La Biblioteca Nazionale Centrale di Firenze: tra storia e ricordi
a cura di Rossana Cecchi
Ci sono luoghi che sono importanti perché centri di storia, perché rappresentano una città, perché hanno attraversato vicende di vario tipo, perché sono per i cittadini e non solo, pieni di ricordi…

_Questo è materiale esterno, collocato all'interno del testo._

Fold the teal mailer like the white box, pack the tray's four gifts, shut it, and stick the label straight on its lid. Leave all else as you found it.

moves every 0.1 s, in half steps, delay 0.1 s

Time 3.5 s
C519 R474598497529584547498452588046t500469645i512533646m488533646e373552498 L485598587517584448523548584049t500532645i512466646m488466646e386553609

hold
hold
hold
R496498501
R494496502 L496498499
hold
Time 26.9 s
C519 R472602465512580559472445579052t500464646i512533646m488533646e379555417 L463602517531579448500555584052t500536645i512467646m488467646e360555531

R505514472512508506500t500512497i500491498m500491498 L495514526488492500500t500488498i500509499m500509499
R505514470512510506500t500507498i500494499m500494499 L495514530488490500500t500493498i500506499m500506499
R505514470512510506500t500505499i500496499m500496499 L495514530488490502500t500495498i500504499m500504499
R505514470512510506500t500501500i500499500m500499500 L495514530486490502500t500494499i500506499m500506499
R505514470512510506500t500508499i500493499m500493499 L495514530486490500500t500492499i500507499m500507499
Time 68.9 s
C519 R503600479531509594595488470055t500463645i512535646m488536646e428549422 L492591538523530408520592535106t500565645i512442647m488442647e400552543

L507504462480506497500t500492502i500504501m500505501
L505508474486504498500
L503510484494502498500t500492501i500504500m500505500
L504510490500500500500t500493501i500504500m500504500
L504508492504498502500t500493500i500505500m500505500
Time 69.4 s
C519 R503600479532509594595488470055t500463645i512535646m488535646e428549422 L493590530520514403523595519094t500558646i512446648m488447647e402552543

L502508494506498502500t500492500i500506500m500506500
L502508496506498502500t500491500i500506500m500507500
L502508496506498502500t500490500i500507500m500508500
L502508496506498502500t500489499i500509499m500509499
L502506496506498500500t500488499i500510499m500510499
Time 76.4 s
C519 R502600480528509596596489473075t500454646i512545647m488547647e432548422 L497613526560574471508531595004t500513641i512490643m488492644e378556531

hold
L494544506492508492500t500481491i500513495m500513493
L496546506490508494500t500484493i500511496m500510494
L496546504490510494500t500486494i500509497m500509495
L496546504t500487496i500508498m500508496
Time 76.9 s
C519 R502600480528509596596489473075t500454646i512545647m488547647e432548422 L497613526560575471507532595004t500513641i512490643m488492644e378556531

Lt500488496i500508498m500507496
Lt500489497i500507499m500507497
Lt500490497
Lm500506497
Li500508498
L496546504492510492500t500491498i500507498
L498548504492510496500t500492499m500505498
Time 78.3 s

Uno di questi luoghi a Firenze è la Biblioteca Nazionale Centrale (BNCF), una delle più importanti biblioteche italiane ed europee che, insieme alla Nazionale di Roma, svolge le funzioni di biblioteca nazionale centrale. Il suo patrimonio è immenso e prezioso: possiede circa 5.948.235 volumi a stampa, 2.703.899 opuscoli, 24.991 manoscritti, 3.716 incunaboli, 29.123 edizioni del XVI secolo e oltre 1.000.000 di autografi, e conta 304.214 opere consultate all’anno 2013. Le scaffalature dei depositi librari coprono 135 km lineari, con un incremento annuo di oltre 1 km e mezzo.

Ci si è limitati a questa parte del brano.